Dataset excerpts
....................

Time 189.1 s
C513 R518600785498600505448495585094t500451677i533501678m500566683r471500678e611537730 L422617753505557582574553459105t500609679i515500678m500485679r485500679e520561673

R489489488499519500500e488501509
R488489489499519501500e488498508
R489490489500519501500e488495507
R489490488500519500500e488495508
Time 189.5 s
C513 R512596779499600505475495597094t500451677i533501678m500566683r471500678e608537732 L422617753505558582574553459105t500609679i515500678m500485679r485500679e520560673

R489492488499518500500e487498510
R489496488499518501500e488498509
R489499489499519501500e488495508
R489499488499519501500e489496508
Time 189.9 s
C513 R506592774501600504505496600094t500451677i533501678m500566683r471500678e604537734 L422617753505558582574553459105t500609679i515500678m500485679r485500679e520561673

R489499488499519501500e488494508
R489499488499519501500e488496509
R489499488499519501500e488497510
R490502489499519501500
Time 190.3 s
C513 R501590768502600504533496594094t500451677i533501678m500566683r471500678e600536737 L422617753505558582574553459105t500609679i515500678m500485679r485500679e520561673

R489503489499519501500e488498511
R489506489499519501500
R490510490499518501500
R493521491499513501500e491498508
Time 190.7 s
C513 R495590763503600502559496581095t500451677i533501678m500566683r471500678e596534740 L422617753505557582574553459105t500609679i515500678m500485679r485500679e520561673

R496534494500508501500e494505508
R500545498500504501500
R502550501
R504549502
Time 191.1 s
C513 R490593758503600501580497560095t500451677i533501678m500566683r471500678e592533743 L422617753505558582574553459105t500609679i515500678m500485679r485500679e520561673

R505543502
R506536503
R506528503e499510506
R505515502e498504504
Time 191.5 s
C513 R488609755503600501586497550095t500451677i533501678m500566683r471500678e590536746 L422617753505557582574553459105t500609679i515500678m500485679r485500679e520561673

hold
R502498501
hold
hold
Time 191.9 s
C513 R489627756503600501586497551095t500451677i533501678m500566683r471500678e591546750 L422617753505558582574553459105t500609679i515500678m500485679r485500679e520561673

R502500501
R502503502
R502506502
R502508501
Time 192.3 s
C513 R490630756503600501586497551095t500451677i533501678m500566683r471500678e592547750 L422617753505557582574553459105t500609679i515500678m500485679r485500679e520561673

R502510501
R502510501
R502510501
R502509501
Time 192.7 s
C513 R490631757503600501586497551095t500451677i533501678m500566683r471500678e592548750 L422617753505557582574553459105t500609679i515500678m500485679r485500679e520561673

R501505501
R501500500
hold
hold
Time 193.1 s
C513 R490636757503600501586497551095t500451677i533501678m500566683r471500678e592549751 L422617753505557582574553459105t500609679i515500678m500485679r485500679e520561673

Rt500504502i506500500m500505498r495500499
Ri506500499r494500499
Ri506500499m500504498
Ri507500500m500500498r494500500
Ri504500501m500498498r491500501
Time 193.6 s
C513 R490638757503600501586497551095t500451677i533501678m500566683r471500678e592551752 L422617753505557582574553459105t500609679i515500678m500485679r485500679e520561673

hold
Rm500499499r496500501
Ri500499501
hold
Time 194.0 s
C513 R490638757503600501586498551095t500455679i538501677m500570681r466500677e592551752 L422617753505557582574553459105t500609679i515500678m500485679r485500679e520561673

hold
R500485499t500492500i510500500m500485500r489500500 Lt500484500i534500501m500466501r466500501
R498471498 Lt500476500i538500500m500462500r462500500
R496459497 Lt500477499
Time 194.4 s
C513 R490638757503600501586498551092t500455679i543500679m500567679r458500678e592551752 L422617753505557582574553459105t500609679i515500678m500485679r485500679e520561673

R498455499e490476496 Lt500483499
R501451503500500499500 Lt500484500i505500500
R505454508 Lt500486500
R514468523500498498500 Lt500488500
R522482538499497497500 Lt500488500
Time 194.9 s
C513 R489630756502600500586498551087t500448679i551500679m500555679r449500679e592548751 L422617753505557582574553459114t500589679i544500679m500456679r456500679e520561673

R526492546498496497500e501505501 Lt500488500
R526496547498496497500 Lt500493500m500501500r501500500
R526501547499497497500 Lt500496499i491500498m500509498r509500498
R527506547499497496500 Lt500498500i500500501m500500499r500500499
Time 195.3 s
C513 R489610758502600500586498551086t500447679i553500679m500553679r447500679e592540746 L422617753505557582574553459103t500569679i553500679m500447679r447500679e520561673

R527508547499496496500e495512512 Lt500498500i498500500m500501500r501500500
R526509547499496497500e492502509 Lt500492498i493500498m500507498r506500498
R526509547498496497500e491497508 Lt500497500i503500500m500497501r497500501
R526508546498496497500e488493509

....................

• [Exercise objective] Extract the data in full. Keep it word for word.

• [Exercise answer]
Time 189.1 s
C513 R518600785498600505448495585094t500451677i533501678m500566683r471500678e611537730 L422617753505557582574553459105t500609679i515500678m500485679r485500679e520561673

R489489488499519500500e488501509
R488489489499519501500e488498508
R489490489500519501500e488495507
R489490488500519500500e488495508
Time 189.5 s
C513 R512596779499600505475495597094t500451677i533501678m500566683r471500678e608537732 L422617753505558582574553459105t500609679i515500678m500485679r485500679e520560673

R489492488499518500500e487498510
R489496488499518501500e488498509
R489499489499519501500e488495508
R489499488499519501500e489496508
Time 189.9 s
C513 R506592774501600504505496600094t500451677i533501678m500566683r471500678e604537734 L422617753505558582574553459105t500609679i515500678m500485679r485500679e520561673

R489499488499519501500e488494508
R489499488499519501500e488496509
R489499488499519501500e488497510
R490502489499519501500
Time 190.3 s
C513 R501590768502600504533496594094t500451677i533501678m500566683r471500678e600536737 L422617753505558582574553459105t500609679i515500678m500485679r485500679e520561673

R489503489499519501500e488498511
R489506489499519501500
R490510490499518501500
R493521491499513501500e491498508
Time 190.7 s
C513 R495590763503600502559496581095t500451677i533501678m500566683r471500678e596534740 L422617753505557582574553459105t500609679i515500678m500485679r485500679e520561673

R496534494500508501500e494505508
R500545498500504501500
R502550501
R504549502
Time 191.1 s
C513 R490593758503600501580497560095t500451677i533501678m500566683r471500678e592533743 L422617753505558582574553459105t500609679i515500678m500485679r485500679e520561673

R505543502
R506536503
R506528503e499510506
R505515502e498504504
Time 191.5 s
C513 R488609755503600501586497550095t500451677i533501678m500566683r471500678e590536746 L422617753505557582574553459105t500609679i515500678m500485679r485500679e520561673

hold
R502498501
hold
hold
Time 191.9 s
C513 R489627756503600501586497551095t500451677i533501678m500566683r471500678e591546750 L422617753505558582574553459105t500609679i515500678m500485679r485500679e520561673

R502500501
R502503502
R502506502
R502508501
Time 192.3 s
C513 R490630756503600501586497551095t500451677i533501678m500566683r471500678e592547750 L422617753505557582574553459105t500609679i515500678m500485679r485500679e520561673

R502510501
R502510501
R502510501
R502509501
Time 192.7 s
C513 R490631757503600501586497551095t500451677i533501678m500566683r471500678e592548750 L422617753505557582574553459105t500609679i515500678m500485679r485500679e520561673

R501505501
R501500500
hold
hold
Time 193.1 s
C513 R490636757503600501586497551095t500451677i533501678m500566683r471500678e592549751 L422617753505557582574553459105t500609679i515500678m500485679r485500679e520561673

Rt500504502i506500500m500505498r495500499
Ri506500499r494500499
Ri506500499m500504498
Ri507500500m500500498r494500500
Ri504500501m500498498r491500501
Time 193.6 s
C513 R490638757503600501586497551095t500451677i533501678m500566683r471500678e592551752 L422617753505557582574553459105t500609679i515500678m500485679r485500679e520561673

hold
Rm500499499r496500501
Ri500499501
hold
Time 194.0 s
C513 R490638757503600501586498551095t500455679i538501677m500570681r466500677e592551752 L422617753505557582574553459105t500609679i515500678m500485679r485500679e520561673

hold
R500485499t500492500i510500500m500485500r489500500 Lt500484500i534500501m500466501r466500501
R498471498 Lt500476500i538500500m500462500r462500500
R496459497 Lt500477499
Time 194.4 s
C513 R490638757503600501586498551092t500455679i543500679m500567679r458500678e592551752 L422617753505557582574553459105t500609679i515500678m500485679r485500679e520561673

R498455499e490476496 Lt500483499
R501451503500500499500 Lt500484500i505500500
R505454508 Lt500486500
R514468523500498498500 Lt500488500
R522482538499497497500 Lt500488500
Time 194.9 s
C513 R489630756502600500586498551087t500448679i551500679m500555679r449500679e592548751 L422617753505557582574553459114t500589679i544500679m500456679r456500679e520561673

R526492546498496497500e501505501 Lt500488500
R526496547498496497500 Lt500493500m500501500r501500500
R526501547499497497500 Lt500496499i491500498m500509498r509500498
R527506547499497496500 Lt500498500i500500501m500500499r500500499
Time 195.3 s
C513 R489610758502600500586498551086t500447679i553500679m500553679r447500679e592540746 L422617753505557582574553459103t500569679i553500679m500447679r447500679e520561673

R527508547499496496500e495512512 Lt500498500i498500500m500501500r501500500
R526509547499496497500e492502509 Lt500492498i493500498m500507498r506500498
R526509547498496497500e491497508 Lt500497500i503500500m500497501r497500501
R526508546498496497500e488493509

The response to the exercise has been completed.